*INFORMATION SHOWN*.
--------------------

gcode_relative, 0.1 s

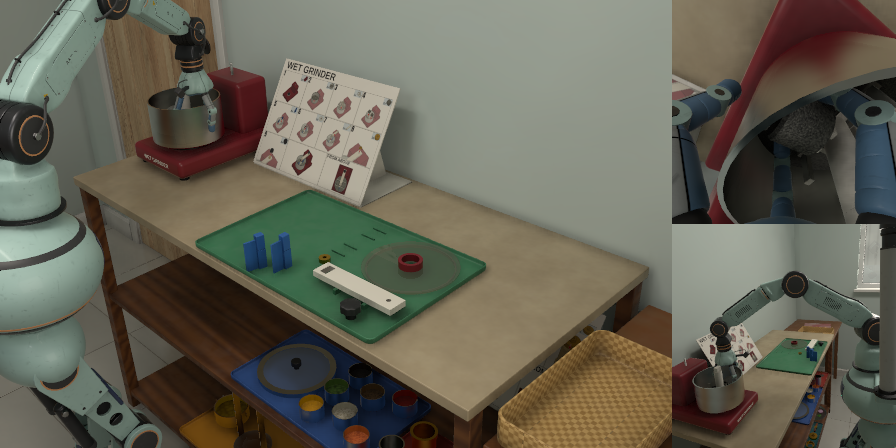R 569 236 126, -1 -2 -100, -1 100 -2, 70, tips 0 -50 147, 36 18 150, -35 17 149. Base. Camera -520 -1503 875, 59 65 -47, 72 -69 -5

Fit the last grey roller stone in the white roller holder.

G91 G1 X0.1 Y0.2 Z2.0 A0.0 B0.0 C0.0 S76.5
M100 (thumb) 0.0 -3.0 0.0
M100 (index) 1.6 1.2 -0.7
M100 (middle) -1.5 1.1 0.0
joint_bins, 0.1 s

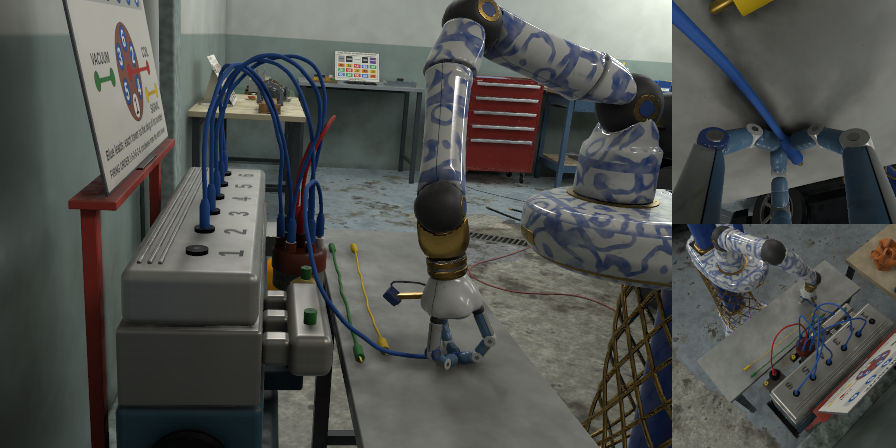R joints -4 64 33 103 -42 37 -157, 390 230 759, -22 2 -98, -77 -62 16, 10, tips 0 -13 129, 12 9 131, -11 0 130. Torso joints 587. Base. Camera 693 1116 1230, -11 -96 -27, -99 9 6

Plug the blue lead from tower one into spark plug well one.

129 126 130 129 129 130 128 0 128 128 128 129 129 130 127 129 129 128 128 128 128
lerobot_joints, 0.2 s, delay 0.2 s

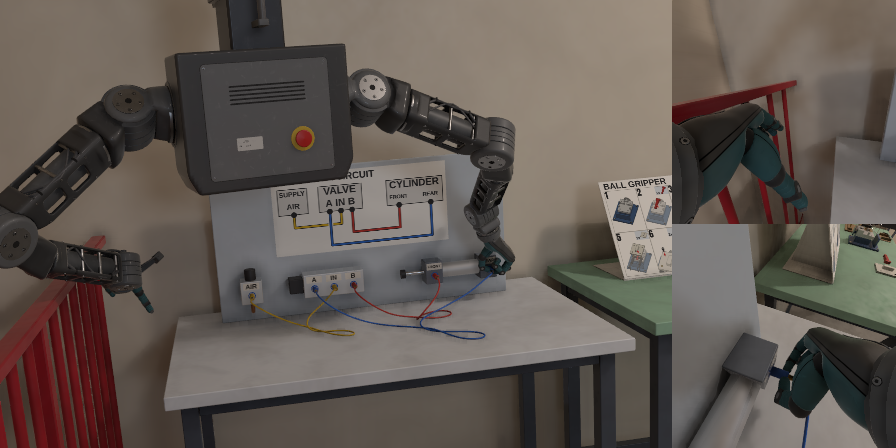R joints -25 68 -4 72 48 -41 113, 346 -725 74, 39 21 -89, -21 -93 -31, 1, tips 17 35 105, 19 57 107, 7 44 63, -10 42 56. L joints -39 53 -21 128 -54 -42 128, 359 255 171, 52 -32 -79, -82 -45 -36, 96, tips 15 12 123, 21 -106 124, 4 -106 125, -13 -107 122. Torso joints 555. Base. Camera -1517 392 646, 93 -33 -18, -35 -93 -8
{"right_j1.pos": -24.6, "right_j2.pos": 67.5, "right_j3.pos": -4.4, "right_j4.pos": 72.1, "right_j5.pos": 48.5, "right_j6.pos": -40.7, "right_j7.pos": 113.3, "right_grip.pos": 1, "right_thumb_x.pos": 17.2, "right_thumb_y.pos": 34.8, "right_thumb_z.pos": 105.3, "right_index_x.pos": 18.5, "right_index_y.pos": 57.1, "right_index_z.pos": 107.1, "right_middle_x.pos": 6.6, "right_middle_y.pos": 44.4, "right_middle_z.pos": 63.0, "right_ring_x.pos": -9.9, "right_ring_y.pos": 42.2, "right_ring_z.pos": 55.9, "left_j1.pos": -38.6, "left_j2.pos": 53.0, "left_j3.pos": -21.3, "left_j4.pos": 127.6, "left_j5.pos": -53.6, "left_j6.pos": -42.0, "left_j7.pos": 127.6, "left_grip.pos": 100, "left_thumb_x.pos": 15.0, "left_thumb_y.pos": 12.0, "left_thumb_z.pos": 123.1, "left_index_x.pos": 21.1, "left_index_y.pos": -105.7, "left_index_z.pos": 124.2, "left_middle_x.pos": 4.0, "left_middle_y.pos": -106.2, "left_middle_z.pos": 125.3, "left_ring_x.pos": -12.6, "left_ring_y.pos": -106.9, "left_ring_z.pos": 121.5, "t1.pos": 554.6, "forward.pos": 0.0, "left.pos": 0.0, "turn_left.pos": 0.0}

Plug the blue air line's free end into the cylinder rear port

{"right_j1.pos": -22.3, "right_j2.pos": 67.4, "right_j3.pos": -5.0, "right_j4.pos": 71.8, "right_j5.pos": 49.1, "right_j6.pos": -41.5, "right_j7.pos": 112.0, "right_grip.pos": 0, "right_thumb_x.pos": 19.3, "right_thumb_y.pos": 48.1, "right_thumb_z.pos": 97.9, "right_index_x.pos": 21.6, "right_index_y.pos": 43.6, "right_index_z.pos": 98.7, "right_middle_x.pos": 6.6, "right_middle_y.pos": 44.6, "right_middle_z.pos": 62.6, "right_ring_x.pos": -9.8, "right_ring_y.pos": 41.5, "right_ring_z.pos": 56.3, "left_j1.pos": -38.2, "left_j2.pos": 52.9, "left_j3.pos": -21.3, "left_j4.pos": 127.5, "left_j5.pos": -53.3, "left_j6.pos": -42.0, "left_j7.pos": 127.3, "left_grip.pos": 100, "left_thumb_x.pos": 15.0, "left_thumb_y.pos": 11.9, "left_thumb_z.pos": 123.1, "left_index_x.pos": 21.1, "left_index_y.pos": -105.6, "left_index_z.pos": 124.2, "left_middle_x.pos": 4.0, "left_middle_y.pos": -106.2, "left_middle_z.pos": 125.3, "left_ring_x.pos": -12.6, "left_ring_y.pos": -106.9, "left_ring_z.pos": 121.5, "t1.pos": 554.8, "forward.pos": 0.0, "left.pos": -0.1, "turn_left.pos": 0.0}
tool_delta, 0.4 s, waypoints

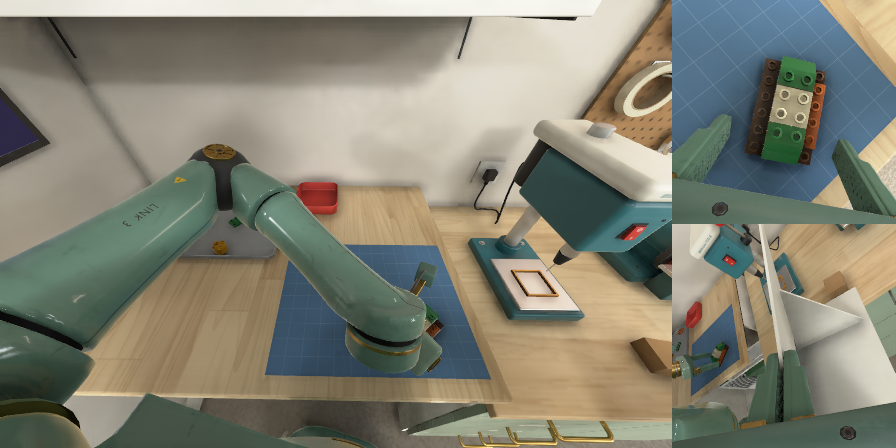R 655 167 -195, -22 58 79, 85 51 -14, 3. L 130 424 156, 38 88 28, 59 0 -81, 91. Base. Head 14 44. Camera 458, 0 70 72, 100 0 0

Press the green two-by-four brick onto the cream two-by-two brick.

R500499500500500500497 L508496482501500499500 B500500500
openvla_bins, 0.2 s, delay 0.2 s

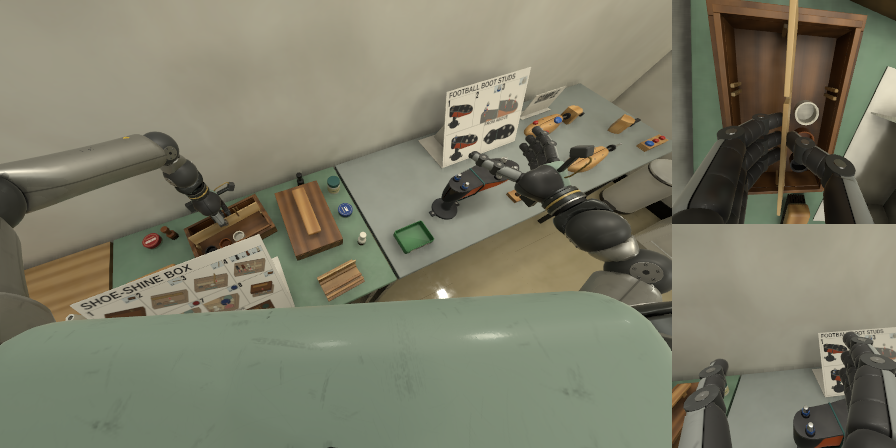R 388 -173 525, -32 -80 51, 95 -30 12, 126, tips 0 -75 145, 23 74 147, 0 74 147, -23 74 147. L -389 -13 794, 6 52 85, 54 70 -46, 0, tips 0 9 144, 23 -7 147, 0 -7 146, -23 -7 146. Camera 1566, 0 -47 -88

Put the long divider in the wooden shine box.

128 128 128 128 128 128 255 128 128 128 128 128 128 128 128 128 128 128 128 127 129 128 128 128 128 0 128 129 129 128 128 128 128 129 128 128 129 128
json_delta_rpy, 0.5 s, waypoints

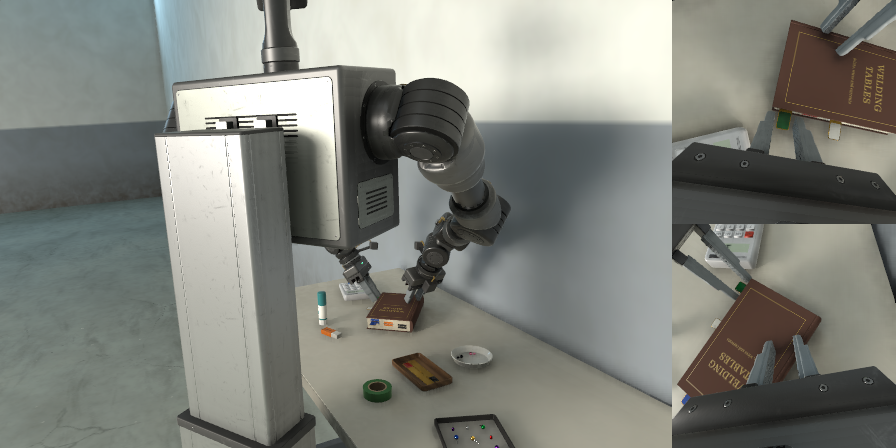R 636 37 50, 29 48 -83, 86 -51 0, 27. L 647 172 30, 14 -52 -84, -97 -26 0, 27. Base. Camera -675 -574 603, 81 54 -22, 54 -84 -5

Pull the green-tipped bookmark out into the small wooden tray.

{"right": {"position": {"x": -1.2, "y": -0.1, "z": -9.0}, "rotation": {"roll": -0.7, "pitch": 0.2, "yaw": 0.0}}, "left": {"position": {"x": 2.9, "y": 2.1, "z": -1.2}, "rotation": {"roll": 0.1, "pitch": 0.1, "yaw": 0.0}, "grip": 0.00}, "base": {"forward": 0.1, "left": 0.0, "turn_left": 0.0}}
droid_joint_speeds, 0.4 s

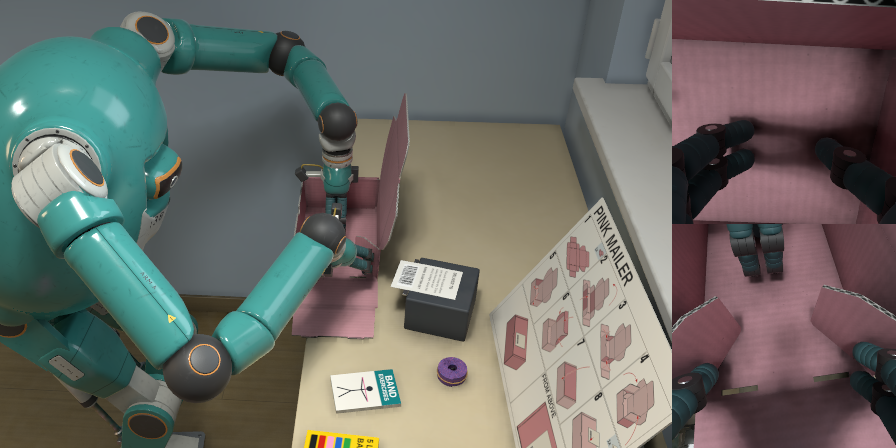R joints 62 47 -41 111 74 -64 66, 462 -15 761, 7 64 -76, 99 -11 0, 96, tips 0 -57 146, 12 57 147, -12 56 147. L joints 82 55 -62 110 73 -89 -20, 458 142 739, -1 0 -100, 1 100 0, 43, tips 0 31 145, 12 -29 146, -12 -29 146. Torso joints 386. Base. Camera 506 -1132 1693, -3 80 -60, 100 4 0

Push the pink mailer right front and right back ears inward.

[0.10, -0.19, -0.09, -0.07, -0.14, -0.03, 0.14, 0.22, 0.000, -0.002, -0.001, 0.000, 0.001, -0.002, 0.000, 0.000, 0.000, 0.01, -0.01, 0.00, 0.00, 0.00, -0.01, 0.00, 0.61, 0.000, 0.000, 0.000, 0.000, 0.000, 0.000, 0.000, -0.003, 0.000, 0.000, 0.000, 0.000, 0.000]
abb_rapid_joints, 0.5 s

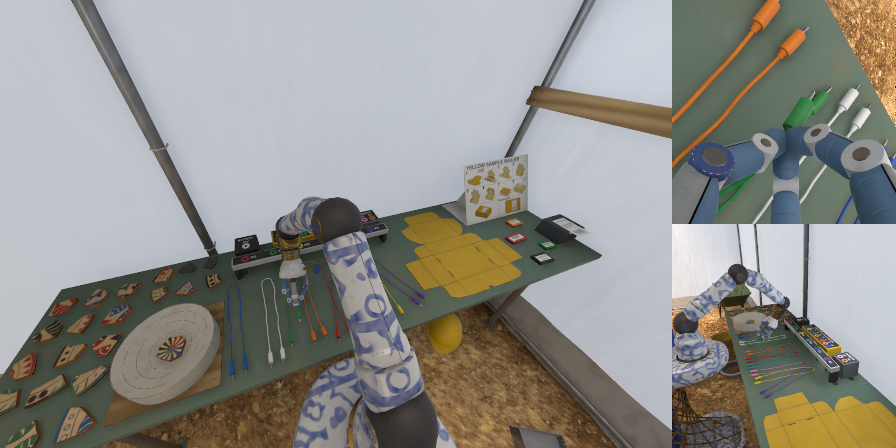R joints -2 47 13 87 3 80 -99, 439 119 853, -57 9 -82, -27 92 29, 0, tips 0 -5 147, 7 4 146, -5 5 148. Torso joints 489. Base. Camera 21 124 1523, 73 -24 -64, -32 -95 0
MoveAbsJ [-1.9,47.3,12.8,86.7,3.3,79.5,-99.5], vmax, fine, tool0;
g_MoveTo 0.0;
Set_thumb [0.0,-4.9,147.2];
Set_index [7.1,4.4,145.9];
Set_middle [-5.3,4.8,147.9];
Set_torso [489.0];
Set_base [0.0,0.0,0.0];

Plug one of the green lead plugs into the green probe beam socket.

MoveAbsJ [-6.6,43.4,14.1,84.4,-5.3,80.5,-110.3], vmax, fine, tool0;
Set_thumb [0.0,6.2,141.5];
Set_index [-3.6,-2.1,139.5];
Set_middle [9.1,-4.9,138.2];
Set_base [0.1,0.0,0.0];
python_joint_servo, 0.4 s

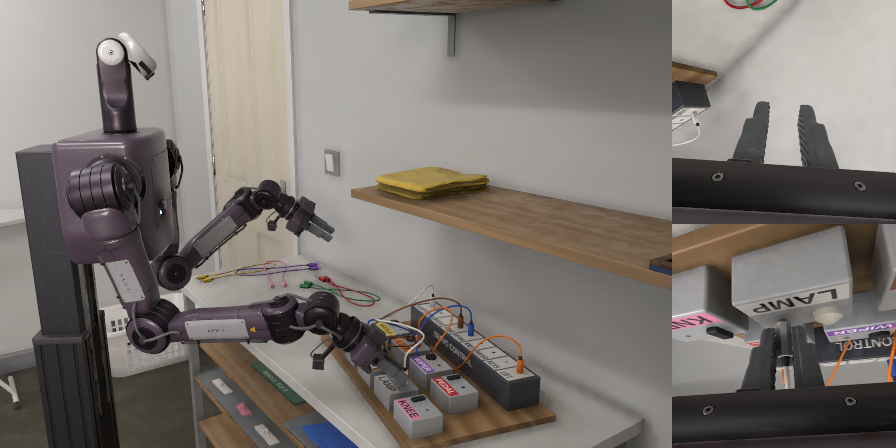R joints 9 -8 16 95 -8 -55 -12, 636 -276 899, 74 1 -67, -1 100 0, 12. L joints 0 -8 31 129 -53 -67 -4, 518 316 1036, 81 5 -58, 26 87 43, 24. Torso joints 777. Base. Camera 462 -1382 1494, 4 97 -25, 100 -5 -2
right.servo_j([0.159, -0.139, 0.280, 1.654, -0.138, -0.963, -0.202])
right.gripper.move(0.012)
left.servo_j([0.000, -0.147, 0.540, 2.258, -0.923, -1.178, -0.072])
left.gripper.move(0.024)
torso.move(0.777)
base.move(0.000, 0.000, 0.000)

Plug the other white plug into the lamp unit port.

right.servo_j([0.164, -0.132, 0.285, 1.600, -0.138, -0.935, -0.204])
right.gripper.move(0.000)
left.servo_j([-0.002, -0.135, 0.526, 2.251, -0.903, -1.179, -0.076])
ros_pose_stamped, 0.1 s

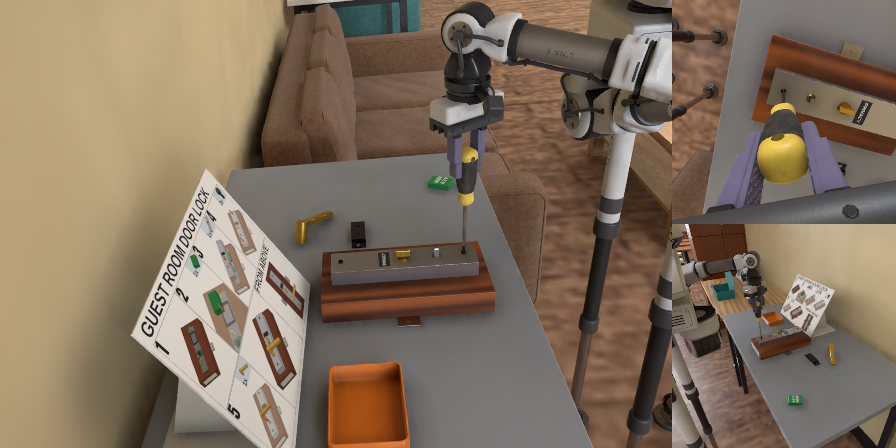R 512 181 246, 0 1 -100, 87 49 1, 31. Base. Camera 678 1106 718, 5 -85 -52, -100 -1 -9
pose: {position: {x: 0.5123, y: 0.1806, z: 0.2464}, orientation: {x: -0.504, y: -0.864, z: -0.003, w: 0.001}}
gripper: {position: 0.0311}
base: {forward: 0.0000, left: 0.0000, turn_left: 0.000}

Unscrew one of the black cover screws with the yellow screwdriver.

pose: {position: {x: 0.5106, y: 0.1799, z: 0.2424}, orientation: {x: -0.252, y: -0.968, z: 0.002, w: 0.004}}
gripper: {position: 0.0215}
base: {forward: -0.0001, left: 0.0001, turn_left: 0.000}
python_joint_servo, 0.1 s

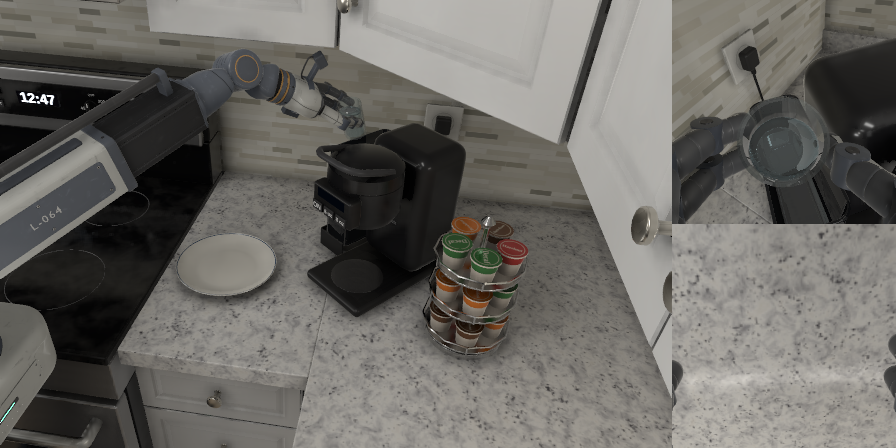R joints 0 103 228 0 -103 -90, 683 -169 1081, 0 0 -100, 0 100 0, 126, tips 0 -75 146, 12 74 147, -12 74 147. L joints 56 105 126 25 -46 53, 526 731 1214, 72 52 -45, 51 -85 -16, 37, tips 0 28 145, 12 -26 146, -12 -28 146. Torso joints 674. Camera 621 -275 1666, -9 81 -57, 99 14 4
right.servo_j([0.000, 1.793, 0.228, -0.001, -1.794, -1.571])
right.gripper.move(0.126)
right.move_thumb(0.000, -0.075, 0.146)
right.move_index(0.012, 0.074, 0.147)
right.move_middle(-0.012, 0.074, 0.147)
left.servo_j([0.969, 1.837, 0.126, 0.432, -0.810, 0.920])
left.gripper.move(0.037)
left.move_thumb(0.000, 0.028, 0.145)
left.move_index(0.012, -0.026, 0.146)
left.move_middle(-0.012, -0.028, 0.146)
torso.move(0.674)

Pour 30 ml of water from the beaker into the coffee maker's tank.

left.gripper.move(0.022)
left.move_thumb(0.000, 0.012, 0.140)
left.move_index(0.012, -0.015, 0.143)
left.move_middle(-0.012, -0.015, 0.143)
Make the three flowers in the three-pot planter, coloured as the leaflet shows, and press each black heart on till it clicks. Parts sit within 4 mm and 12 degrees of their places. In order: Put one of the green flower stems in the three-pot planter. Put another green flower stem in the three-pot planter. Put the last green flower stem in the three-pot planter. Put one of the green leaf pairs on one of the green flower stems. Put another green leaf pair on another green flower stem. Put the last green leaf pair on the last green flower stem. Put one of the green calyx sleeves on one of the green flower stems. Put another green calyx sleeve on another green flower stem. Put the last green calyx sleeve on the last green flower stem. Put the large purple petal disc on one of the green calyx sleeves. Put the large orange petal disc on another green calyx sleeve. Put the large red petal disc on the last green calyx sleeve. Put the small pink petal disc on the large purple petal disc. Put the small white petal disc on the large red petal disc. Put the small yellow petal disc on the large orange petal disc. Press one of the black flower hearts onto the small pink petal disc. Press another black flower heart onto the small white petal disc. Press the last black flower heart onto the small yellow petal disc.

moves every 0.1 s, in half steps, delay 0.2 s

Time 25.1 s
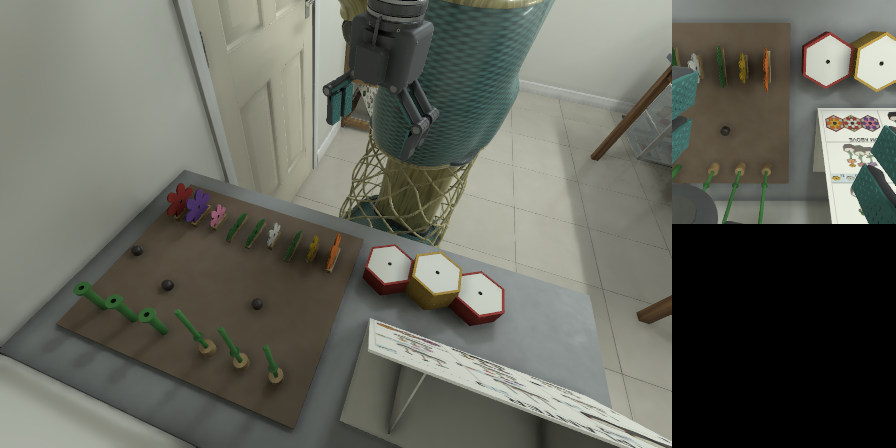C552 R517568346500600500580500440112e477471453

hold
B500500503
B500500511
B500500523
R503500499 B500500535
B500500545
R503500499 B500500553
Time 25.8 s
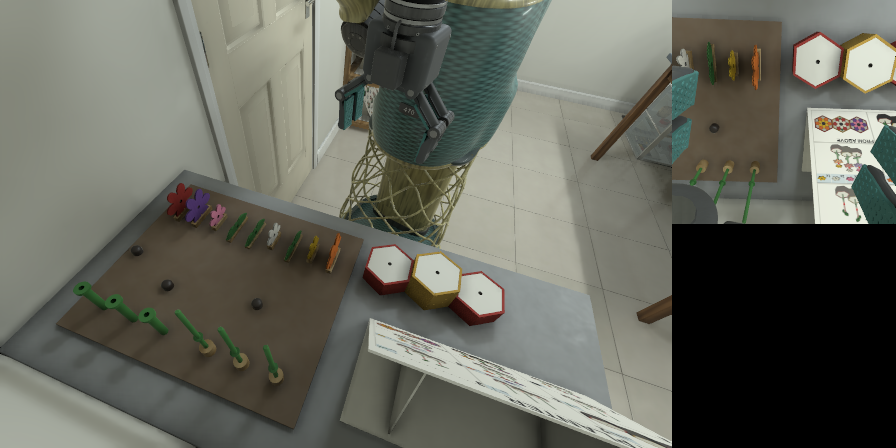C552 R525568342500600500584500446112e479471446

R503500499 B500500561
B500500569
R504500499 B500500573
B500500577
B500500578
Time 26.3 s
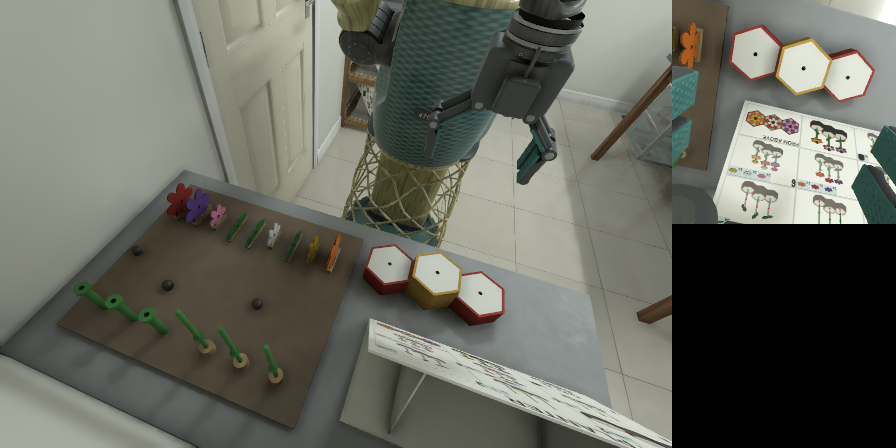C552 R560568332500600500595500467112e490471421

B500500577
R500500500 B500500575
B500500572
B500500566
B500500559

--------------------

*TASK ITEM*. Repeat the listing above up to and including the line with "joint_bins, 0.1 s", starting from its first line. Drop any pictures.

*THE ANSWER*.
gcode_relative, 0.1 s

R 569 236 126, -1 -2 -100, -1 100 -2, 70, tips 0 -50 147, 36 18 150, -35 17 149. Base. Camera -520 -1503 875, 59 65 -47, 72 -69 -5

Fit the last grey roller stone in the white roller holder.

G91 G1 X0.1 Y0.2 Z2.0 A0.0 B0.0 C0.0 S76.5
M100 (thumb) 0.0 -3.0 0.0
M100 (index) 1.6 1.2 -0.7
M100 (middle) -1.5 1.1 0.0
joint_bins, 0.1 s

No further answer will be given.